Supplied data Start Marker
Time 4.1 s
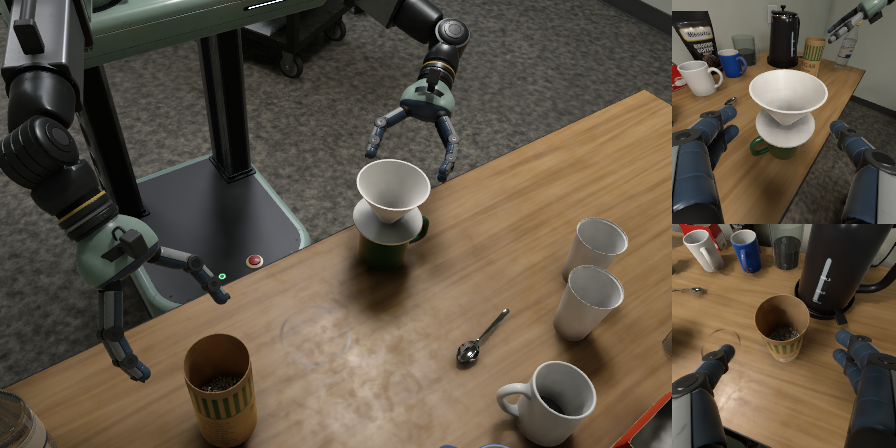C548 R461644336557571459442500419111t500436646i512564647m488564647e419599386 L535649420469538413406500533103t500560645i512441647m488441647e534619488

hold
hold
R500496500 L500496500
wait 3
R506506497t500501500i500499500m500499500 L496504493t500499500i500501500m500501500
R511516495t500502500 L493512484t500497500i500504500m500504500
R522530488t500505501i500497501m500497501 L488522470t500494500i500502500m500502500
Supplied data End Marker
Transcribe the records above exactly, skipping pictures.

Time 4.1 s
C548 R461644336557571459442500419111t500436646i512564647m488564647e419599386 L535649420469538413406500533103t500560645i512441647m488441647e534619488

hold
hold
R500496500 L500496500
wait 3
R506506497t500501500i500499500m500499500 L496504493t500499500i500501500m500501500
R511516495t500502500 L493512484t500497500i500504500m500504500
R522530488t500505501i500497501m500497501 L488522470t500494500i500502500m500502500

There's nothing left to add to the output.